Lei ha dedicato decenni di studi al tema della certezza-incertezza, e dunque della verità. Come si pone rispetto al problema della verità della pretesa di Cristo, quella di essere figlio di Dio, morto e risorto?
La mia ricerca è sul confine mobile tra il certo e l’incerto. Il cristianesimo situa questo confine sulla vertigine della metànoia, della conversione di cui Saulo/Paolo è il protagonista più impressionante. Per me il problema Cristo ha anzitutto a che vedere con la verità e con l’identità. La domanda millenaria su cui nasce l’unica religione che prevede l’incarnazione, «E voi, chi dite che io sia?», è tutta giocata sull’identità.

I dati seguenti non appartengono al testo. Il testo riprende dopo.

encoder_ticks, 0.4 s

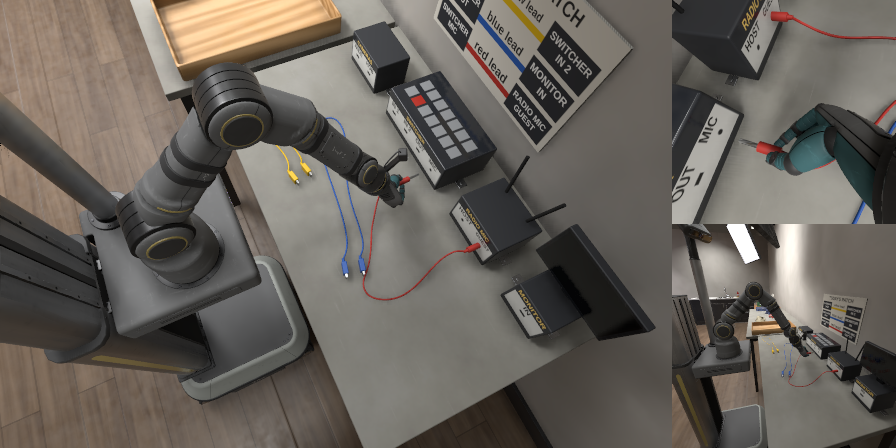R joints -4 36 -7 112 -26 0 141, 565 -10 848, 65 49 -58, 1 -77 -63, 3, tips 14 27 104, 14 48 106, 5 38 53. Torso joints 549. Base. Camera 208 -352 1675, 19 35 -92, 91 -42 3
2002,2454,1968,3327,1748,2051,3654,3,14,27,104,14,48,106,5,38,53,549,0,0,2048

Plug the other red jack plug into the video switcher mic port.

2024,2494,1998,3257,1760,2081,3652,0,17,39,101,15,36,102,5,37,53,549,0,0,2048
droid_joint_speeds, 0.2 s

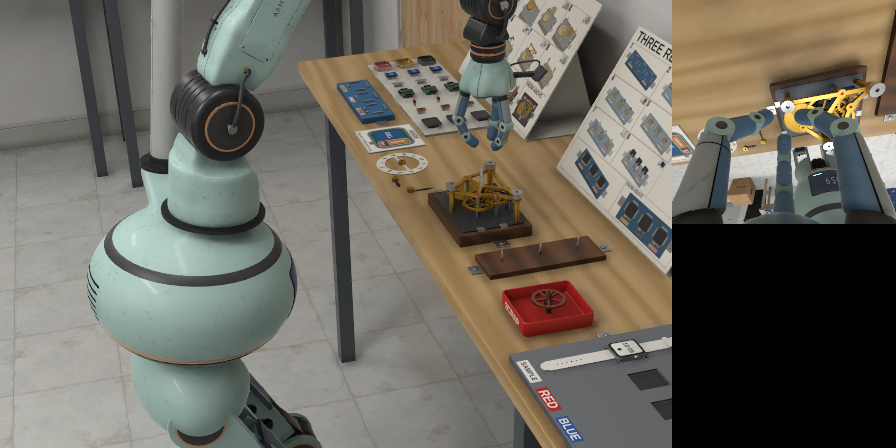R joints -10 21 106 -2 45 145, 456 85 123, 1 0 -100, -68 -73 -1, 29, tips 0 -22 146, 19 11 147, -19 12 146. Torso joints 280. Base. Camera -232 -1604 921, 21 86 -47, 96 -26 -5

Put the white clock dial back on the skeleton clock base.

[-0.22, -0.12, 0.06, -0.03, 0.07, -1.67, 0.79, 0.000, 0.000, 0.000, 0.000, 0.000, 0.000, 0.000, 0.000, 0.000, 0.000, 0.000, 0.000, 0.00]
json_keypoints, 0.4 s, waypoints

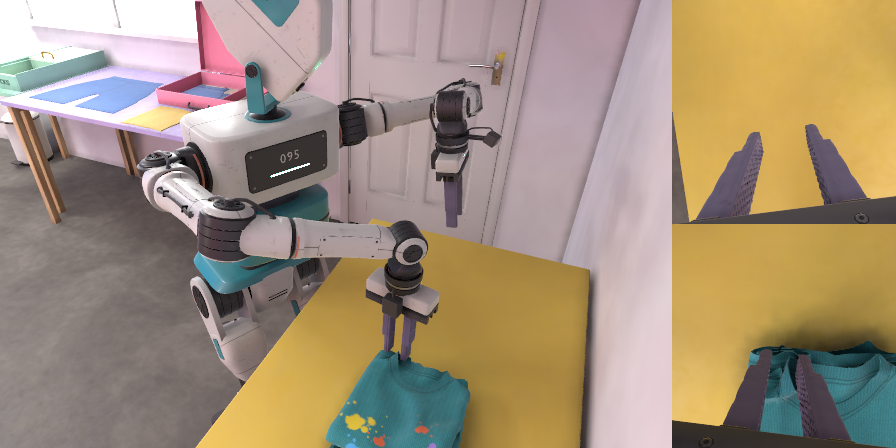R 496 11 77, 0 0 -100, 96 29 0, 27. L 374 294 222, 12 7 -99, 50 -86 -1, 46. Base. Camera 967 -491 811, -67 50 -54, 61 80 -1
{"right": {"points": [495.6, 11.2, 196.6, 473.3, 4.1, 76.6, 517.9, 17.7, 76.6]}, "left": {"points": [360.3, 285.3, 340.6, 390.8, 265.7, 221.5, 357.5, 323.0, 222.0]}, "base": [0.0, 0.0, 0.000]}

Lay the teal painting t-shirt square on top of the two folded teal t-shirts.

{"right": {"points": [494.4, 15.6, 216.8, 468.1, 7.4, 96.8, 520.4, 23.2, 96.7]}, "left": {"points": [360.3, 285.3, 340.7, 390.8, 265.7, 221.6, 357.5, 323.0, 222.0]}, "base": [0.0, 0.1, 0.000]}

Gesù non ha detto: «Io conosco la verità», ma «Io sono la via, la verità e la vita». Siamo di fronte a un balzo che, per essere capito, necessita che l’uomo si affidi a una relazione. Senza questa, il significato della verità su di Lui cambia. Per me che non credo, l’origine di Cristo e della sua domanda resta come colonna sonora sullo sfondo della vita.